Fosse Ardeatine: cosa può ancora dirci il monumento memoriale?

Fosse Ardeatine: cosa può ancora dirci il monumento memoriale?

Gli ottant'anni dall'eccidio

La Ricreazione è finita da un pezzo ma continuiamo a non voler tornare in Aula. Gli 80 anni dell’eccidio delle Ardeatine capitano in un momento in cui i tempi e le caratteristiche umane ci richiamano alla realtà dopo decenni di ricreazione da essa. È un opera di architettura, edificata alle Ardeatine in memoria dell’eccidio, a profetizzare il reale peso della memoria, per anni nascosta dall’illusione del progresso civile.


Cosa ci dice quell’opera di architettura alle Ardeatine? Ci dice che non è possibile mettere una pietra tombale sugli eventi tragici e collettivi di una comunità e non è ugualmente possibile lasciarli in piena vista, alla luce del sole, in evidenza, e alla mercé delle discussioni e delle recriminazioni. E noi, nonostante avessimo a disposizione il significato fattosi forma e arte, della giusta via della memoria, invece di capire, abbiamo passato questi decenni di ricreazione commemorando retoricamente quei morti e dividendoci sull’analisi di quell’evento.

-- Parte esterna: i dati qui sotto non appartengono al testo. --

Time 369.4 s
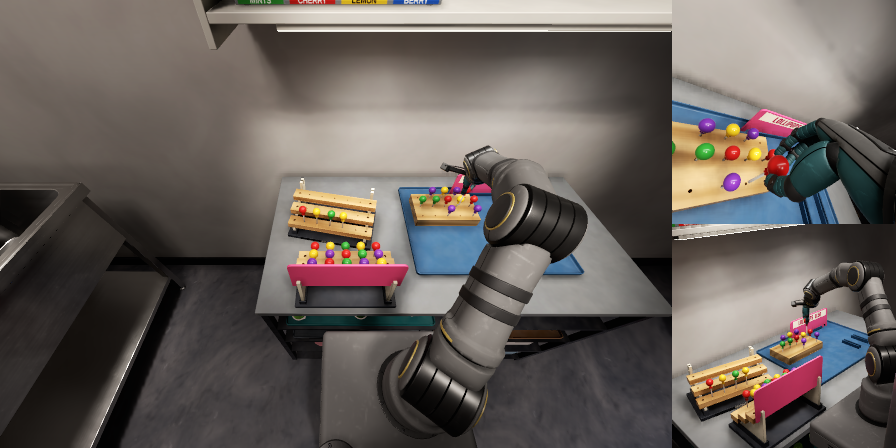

Il monumento alle Ardeatine, nel realizzare il luogo di deposizione delle salme, su di esse mette una grande pietra in cemento, ma non sopra. La mette leggermente spostata dal suolo, sospesa, così da non lasciare alla vista del cielo le tombe ma facendo entrare la luce giusta per continuare a tenere in contatto i vivi e i morti. Una memoria operante non si costruisce mettendo una pietra sopra i fatti ma nemmeno strumentalizzandoli. Una memoria non può mai essere condivisa se sono i fatti quelli da condividere. Lo può essere, invece, se l’importante diventa il significato di quei fatti: il significato della guerra, che la luce che filtra sotto la pietra, illuminando le tombe, che conservano i protagonisti, ricorda.

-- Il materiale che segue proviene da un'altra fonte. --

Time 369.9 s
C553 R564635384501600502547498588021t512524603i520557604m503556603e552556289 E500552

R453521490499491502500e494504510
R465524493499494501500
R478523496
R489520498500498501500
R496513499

Ciò che definiamo guerra non è un fenomeno cui si addice un giudizio di valore, etico o estetico, esattamente come non si addicono giudizi del genere, nei confronti di un sisma. La guerra è l’espressione violenta dei contatti e degli impatti tra le diverse comunità politiche, come il sisma è una delle espressioni della geologia sui contatti e gli impatti tra le grandi placche da cui è composta la crosta terrestre.

Non esisterebbe alcuna Nazione, alcuno Stato, di quelli che conosciamo, senza l’intervento della guerra, come non esisterebbe la Riviera dei Ciclopi senza il lento lavorio della Terra, intervallato da violenti fenomeni distruttivi, sismici e vulcanici. Quando le guerre sono politiche, non esistono ragioni e torti, oppure avvalli o opposizioni: esse si combattono, e ciò che ne deriva sarà la ragione di quell’evento bellico.

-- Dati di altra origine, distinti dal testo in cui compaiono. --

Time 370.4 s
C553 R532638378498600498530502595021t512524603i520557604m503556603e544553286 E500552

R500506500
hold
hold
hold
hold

Le guerre in corso sono eventi politici, e noi, ormai disabituati, non essendo capaci di riconoscerle e comportarci di conseguenza, proviamo a riempirle di contenuti ideologici lì dove invece sono in gioco distinti interessi, di più comunità nazionali, legittime e sovrane. Una maniera isterica e pericolosa, che tracima nella mistificazione e nella propaganda ideologica, facendo mancare la lucidità in chi comunque è attore.

Ricordare le Ardeatine vuol dire non rendere vana quella tragedia, e quindi vuol dire non fare esorcismi di progresso democratico per scacciare dall’umanità la diavoleria del male ma non creare le condizioni che portano alla guerra. “La guerra non consiste solo di battaglie, o dell’atto di combattere, ma di un periodo di tempo, in cui la volontà di procedere o evitare di farla è sufficientemente nota”.